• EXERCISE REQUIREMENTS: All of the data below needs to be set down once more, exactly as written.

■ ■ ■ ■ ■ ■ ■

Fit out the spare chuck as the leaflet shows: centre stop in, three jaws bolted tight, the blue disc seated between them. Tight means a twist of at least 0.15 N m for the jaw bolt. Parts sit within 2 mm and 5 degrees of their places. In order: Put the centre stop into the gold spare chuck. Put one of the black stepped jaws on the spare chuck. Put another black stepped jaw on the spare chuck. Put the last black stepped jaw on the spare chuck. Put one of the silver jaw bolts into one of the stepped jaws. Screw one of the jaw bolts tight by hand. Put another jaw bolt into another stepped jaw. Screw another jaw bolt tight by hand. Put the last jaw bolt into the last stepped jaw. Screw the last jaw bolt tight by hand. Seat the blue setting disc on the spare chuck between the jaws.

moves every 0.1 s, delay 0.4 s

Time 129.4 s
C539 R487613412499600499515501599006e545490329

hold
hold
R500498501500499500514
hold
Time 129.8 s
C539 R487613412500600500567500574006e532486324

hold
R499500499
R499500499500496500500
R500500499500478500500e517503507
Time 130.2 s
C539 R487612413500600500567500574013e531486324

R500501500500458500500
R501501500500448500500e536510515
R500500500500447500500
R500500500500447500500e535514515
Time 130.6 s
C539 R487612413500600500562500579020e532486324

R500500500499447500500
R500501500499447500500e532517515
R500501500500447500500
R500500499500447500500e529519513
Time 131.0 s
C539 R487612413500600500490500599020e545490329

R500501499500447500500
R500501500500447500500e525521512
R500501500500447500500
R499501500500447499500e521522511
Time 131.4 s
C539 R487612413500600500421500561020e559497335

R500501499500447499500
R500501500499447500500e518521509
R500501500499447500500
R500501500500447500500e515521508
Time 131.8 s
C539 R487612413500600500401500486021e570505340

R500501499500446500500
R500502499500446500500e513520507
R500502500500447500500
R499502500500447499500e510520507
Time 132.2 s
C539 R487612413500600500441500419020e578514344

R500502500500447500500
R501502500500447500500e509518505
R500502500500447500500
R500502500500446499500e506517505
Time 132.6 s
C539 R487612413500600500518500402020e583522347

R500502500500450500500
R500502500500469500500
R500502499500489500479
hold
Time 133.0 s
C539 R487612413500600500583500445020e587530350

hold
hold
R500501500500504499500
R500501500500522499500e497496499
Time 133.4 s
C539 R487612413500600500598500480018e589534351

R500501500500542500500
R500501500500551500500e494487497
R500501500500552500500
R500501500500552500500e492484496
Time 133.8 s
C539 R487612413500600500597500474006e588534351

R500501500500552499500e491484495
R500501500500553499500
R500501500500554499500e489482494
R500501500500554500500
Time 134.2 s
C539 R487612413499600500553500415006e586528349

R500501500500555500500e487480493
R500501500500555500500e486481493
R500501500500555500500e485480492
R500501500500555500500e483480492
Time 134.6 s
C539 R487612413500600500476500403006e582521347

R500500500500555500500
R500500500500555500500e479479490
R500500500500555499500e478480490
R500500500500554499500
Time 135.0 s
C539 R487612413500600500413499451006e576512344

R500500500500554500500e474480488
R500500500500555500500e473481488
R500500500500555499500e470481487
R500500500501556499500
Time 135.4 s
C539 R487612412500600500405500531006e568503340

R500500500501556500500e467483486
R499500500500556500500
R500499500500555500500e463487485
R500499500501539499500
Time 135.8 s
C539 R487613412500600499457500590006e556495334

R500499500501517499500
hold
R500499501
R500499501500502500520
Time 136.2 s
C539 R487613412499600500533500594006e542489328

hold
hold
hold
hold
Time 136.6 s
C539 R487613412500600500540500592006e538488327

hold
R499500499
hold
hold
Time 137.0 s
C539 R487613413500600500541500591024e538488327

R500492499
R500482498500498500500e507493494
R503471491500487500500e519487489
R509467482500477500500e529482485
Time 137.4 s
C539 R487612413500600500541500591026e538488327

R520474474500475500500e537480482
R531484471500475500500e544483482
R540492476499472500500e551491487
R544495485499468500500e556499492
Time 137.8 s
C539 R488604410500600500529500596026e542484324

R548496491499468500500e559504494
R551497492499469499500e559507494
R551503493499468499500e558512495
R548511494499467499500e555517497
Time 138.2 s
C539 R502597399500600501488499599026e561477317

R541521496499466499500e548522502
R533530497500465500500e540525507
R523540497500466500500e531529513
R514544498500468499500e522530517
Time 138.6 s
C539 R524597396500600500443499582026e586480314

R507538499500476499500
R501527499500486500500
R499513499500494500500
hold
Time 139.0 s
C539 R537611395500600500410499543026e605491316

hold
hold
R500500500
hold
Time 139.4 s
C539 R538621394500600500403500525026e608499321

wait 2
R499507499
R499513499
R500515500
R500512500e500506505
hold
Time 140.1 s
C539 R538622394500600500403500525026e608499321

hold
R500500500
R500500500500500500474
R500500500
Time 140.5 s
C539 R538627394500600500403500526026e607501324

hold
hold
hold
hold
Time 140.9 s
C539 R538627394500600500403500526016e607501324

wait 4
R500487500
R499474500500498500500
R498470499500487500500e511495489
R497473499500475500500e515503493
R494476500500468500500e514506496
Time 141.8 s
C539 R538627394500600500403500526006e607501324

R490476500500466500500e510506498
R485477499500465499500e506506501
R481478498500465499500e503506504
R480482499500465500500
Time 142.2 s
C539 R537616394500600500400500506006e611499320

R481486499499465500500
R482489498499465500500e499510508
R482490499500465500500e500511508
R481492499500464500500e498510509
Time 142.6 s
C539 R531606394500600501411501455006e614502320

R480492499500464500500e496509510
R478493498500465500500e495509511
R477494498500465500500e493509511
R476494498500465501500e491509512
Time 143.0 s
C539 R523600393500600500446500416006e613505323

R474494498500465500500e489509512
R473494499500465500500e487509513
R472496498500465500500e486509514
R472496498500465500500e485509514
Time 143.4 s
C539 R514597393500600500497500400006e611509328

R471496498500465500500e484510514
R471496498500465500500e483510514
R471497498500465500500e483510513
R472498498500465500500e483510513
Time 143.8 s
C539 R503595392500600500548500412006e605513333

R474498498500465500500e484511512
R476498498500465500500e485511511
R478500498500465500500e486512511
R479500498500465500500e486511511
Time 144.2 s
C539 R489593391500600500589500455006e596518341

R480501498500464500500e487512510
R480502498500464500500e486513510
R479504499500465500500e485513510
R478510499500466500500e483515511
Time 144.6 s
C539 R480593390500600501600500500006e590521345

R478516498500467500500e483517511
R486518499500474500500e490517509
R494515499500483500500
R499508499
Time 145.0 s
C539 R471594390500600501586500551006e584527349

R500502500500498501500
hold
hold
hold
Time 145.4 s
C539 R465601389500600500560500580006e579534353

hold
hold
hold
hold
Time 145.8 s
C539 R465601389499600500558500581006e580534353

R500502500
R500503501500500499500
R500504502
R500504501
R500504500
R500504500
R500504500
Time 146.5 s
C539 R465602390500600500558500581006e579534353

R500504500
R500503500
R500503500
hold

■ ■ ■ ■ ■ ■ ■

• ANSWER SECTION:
Fit out the spare chuck as the leaflet shows: centre stop in, three jaws bolted tight, the blue disc seated between them. Tight means a twist of at least 0.15 N m for the jaw bolt. Parts sit within 2 mm and 5 degrees of their places. In order: Put the centre stop into the gold spare chuck. Put one of the black stepped jaws on the spare chuck. Put another black stepped jaw on the spare chuck. Put the last black stepped jaw on the spare chuck. Put one of the silver jaw bolts into one of the stepped jaws. Screw one of the jaw bolts tight by hand. Put another jaw bolt into another stepped jaw. Screw another jaw bolt tight by hand. Put the last jaw bolt into the last stepped jaw. Screw the last jaw bolt tight by hand. Seat the blue setting disc on the spare chuck between the jaws.

moves every 0.1 s, delay 0.4 s

Time 129.4 s
C539 R487613412499600499515501599006e545490329

hold
hold
R500498501500499500514
hold
Time 129.8 s
C539 R487613412500600500567500574006e532486324

hold
R499500499
R499500499500496500500
R500500499500478500500e517503507
Time 130.2 s
C539 R487612413500600500567500574013e531486324

R500501500500458500500
R501501500500448500500e536510515
R500500500500447500500
R500500500500447500500e535514515
Time 130.6 s
C539 R487612413500600500562500579020e532486324

R500500500499447500500
R500501500499447500500e532517515
R500501500500447500500
R500500499500447500500e529519513
Time 131.0 s
C539 R487612413500600500490500599020e545490329

R500501499500447500500
R500501500500447500500e525521512
R500501500500447500500
R499501500500447499500e521522511
Time 131.4 s
C539 R487612413500600500421500561020e559497335

R500501499500447499500
R500501500499447500500e518521509
R500501500499447500500
R500501500500447500500e515521508
Time 131.8 s
C539 R487612413500600500401500486021e570505340

R500501499500446500500
R500502499500446500500e513520507
R500502500500447500500
R499502500500447499500e510520507
Time 132.2 s
C539 R487612413500600500441500419020e578514344

R500502500500447500500
R501502500500447500500e509518505
R500502500500447500500
R500502500500446499500e506517505
Time 132.6 s
C539 R487612413500600500518500402020e583522347

R500502500500450500500
R500502500500469500500
R500502499500489500479
hold
Time 133.0 s
C539 R487612413500600500583500445020e587530350

hold
hold
R500501500500504499500
R500501500500522499500e497496499
Time 133.4 s
C539 R487612413500600500598500480018e589534351

R500501500500542500500
R500501500500551500500e494487497
R500501500500552500500
R500501500500552500500e492484496
Time 133.8 s
C539 R487612413500600500597500474006e588534351

R500501500500552499500e491484495
R500501500500553499500
R500501500500554499500e489482494
R500501500500554500500
Time 134.2 s
C539 R487612413499600500553500415006e586528349

R500501500500555500500e487480493
R500501500500555500500e486481493
R500501500500555500500e485480492
R500501500500555500500e483480492
Time 134.6 s
C539 R487612413500600500476500403006e582521347

R500500500500555500500
R500500500500555500500e479479490
R500500500500555499500e478480490
R500500500500554499500
Time 135.0 s
C539 R487612413500600500413499451006e576512344

R500500500500554500500e474480488
R500500500500555500500e473481488
R500500500500555499500e470481487
R500500500501556499500
Time 135.4 s
C539 R487612412500600500405500531006e568503340

R500500500501556500500e467483486
R499500500500556500500
R500499500500555500500e463487485
R500499500501539499500
Time 135.8 s
C539 R487613412500600499457500590006e556495334

R500499500501517499500
hold
R500499501
R500499501500502500520
Time 136.2 s
C539 R487613412499600500533500594006e542489328

hold
hold
hold
hold
Time 136.6 s
C539 R487613412500600500540500592006e538488327

hold
R499500499
hold
hold
Time 137.0 s
C539 R487613413500600500541500591024e538488327

R500492499
R500482498500498500500e507493494
R503471491500487500500e519487489
R509467482500477500500e529482485
Time 137.4 s
C539 R487612413500600500541500591026e538488327

R520474474500475500500e537480482
R531484471500475500500e544483482
R540492476499472500500e551491487
R544495485499468500500e556499492
Time 137.8 s
C539 R488604410500600500529500596026e542484324

R548496491499468500500e559504494
R551497492499469499500e559507494
R551503493499468499500e558512495
R548511494499467499500e555517497
Time 138.2 s
C539 R502597399500600501488499599026e561477317

R541521496499466499500e548522502
R533530497500465500500e540525507
R523540497500466500500e531529513
R514544498500468499500e522530517
Time 138.6 s
C539 R524597396500600500443499582026e586480314

R507538499500476499500
R501527499500486500500
R499513499500494500500
hold
Time 139.0 s
C539 R537611395500600500410499543026e605491316

hold
hold
R500500500
hold
Time 139.4 s
C539 R538621394500600500403500525026e608499321

wait 2
R499507499
R499513499
R500515500
R500512500e500506505
hold
Time 140.1 s
C539 R538622394500600500403500525026e608499321

hold
R500500500
R500500500500500500474
R500500500
Time 140.5 s
C539 R538627394500600500403500526026e607501324

hold
hold
hold
hold
Time 140.9 s
C539 R538627394500600500403500526016e607501324

wait 4
R500487500
R499474500500498500500
R498470499500487500500e511495489
R497473499500475500500e515503493
R494476500500468500500e514506496
Time 141.8 s
C539 R538627394500600500403500526006e607501324

R490476500500466500500e510506498
R485477499500465499500e506506501
R481478498500465499500e503506504
R480482499500465500500
Time 142.2 s
C539 R537616394500600500400500506006e611499320

R481486499499465500500
R482489498499465500500e499510508
R482490499500465500500e500511508
R481492499500464500500e498510509
Time 142.6 s
C539 R531606394500600501411501455006e614502320

R480492499500464500500e496509510
R478493498500465500500e495509511
R477494498500465500500e493509511
R476494498500465501500e491509512
Time 143.0 s
C539 R523600393500600500446500416006e613505323

R474494498500465500500e489509512
R473494499500465500500e487509513
R472496498500465500500e486509514
R472496498500465500500e485509514
Time 143.4 s
C539 R514597393500600500497500400006e611509328

R471496498500465500500e484510514
R471496498500465500500e483510514
R471497498500465500500e483510513
R472498498500465500500e483510513
Time 143.8 s
C539 R503595392500600500548500412006e605513333

R474498498500465500500e484511512
R476498498500465500500e485511511
R478500498500465500500e486512511
R479500498500465500500e486511511
Time 144.2 s
C539 R489593391500600500589500455006e596518341

R480501498500464500500e487512510
R480502498500464500500e486513510
R479504499500465500500e485513510
R478510499500466500500e483515511
Time 144.6 s
C539 R480593390500600501600500500006e590521345

R478516498500467500500e483517511
R486518499500474500500e490517509
R494515499500483500500
R499508499
Time 145.0 s
C539 R471594390500600501586500551006e584527349

R500502500500498501500
hold
hold
hold
Time 145.4 s
C539 R465601389500600500560500580006e579534353

hold
hold
hold
hold
Time 145.8 s
C539 R465601389499600500558500581006e580534353

R500502500
R500503501500500499500
R500504502
R500504501
R500504500
R500504500
R500504500
Time 146.5 s
C539 R465602390500600500558500581006e579534353

R500504500
R500503500
R500503500
hold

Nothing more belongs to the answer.